DETAILED DESCRIPTION
[0044] In the present application, the word "synchguide" will be
introduced and will relate to an extended version of the concept of
a "rythmo band".
[0045] Now referring to FIG. 1, there is shown the preferred
embodiment of the invention.
[0046] According to step 2, an audio signal is provided. The audio
signal comprises at least speech data. The audio signal may further
comprise Foley. The audio signal originates from an audio signal
source.
[0047] According to step 4, speech recognition is performed using
the audio signal provided by the audio signal source. In one
embodiment of the invention, the speech recognition provides an
element indicative of a speech source.
[0048] According to step 6, basic units of recognized speech are
extracted with related time codes. In the preferred embodiment, the
basic units are phonemes of the recognized speech. In the preferred
embodiment of the invention, each phoneme is provided with two
related time codes indicative of a beginning of the phoneme and of
a end of the phoneme with respect to a common time origin.
[0049] According to step 8, the recognized phonemes and the related
time codes are aligned with data in an user interface. The user
interface comprises at least a time scale to which the recognized
phonemes are aligned to. The user interface may comprise various
other information depending on a targeted use.
[0050] Post-Production Assistant
[0051] Now referring to FIG. 2, there is shown one specific
embodiment of the invention. This specific embodiment of the
invention is intended to assist post-production operations.
[0052] In this specific embodiment, the invention comprises a video
source 10, a display 12, a conformed text source 14, a phoneme to
grapheme unit 16, a phoneme recognition module 18, a word to
phoneme database 20, a phoneme to grapheme database 21, a
post-production sound recording synchguide 22, a video destination
24, a new sound source 26 and a project database 28.
[0053] The video source 10 provides a video stream to the display
and to the post-production sound recording synchguide 22. The video
source 10 also provides an audio source to the post-production
sound editor 22 and to the phoneme recognition module 18. The video
source 10 provides time codes to the conformed text source 14. In
this embodiment of the invention, the time codes provided have a
common time origin.
[0054] The conformed text source 14 is controlled by the
post-production sound recording synchguide 22. The conformed text
source 14 provides conformed text and time codes to the phoneme
recognition module 18 and to the phoneme to grapheme unit 16. The
phoneme recognition module 18 is a standard voice recognition
module that provides phonemes as well as time codes. Someone
skilled in the Art of voice recognition will have sufficient
information to select an appropriate phoneme recognition
module.
[0055] The phoneme to grapheme unit 16 receives the phonemes and
the time codes from the phoneme recognition module 18. The phoneme
recognition module 18 is controlled by the post-production sound
recording synchguide 22. In the preferred embodiment of the
invention, each phoneme provided by phoneme recognition module 18
has two time codes. One of the two time codes is dedicated to the
beginning of the phoneme; the other of the two time codes is
dedicated to the end of the phoneme.
[0056] The phoneme to grapheme unit 16 provides at least the
graphemes with the time codes to the post-production sound
recording synchguide 22. Two time codes are dedicated for each
grapheme in the preferred embodiment of the invention. The first
time code of the two time codes is dedicated to the beginning of
the grapheme, while the second time code of the two time codes is
dedicated to the end of the grapheme.
[0057] The post-production sound recording synchguide 22 receives
the graphemes with the time codes from the phoneme to grapheme unit
16, a new audio source from the new audio source 26 and provides
the results to the audio destination 24. The post-production sound
recording synchguide 22 is connected to the project database
28.
[0058] The phoneme to grapheme unit 16 is connected to the word to
phoneme database 20 and to the phoneme to grapheme database 21.

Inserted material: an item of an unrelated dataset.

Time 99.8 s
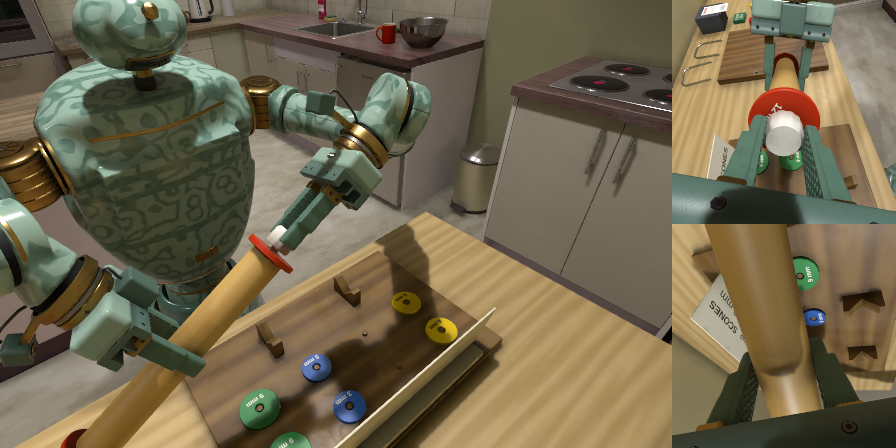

[0059] The word to phoneme database 20 comprises a list of words
with their corresponding phonemes.
[0060] The phoneme to grapheme database 21 comprises a list of
words where the phonemes of each word are mapped to the
corresponding graphemes.
[0061] The project database 28 comprises data about the project as
explained below.
[0062] Now referring to FIG. 3, there is shown another embodiment
of the invention. According to step 30 of FIG. 3, the project
environment is set. The script is then prepared according to step
32 of FIG. 3. The synchguide is prepared according to step 34 of
FIG. 3. Then, according to step 36, the synchguide is modified.
According to step 38, information related to the project is
generated.
[0063] Now referring to FIG. 4, there is shown how the project
environment is setup. According to step 40, the global parameters
for the project are entered. The global parameters comprise, but
are not limited to, the name of the project, the type of project,
the identity as well as the access login and password of the
persons allowed to work on the project, etc.
[0064] According to step 42, the project parameters are entered.
The project parameters comprise, and are not limited to, the name
and the location of the video source, the name and the location of
the audio source. In the preferred embodiment of the invention, the
global parameters and the project parameters are provided to the
post-production sound recording synchguide 22 and stored in the
project database 28.
[0065] According to step 44, the project is planned. The step of
planning the project comprises the step of assigning a time
schedule to the persons allowed to work on the project.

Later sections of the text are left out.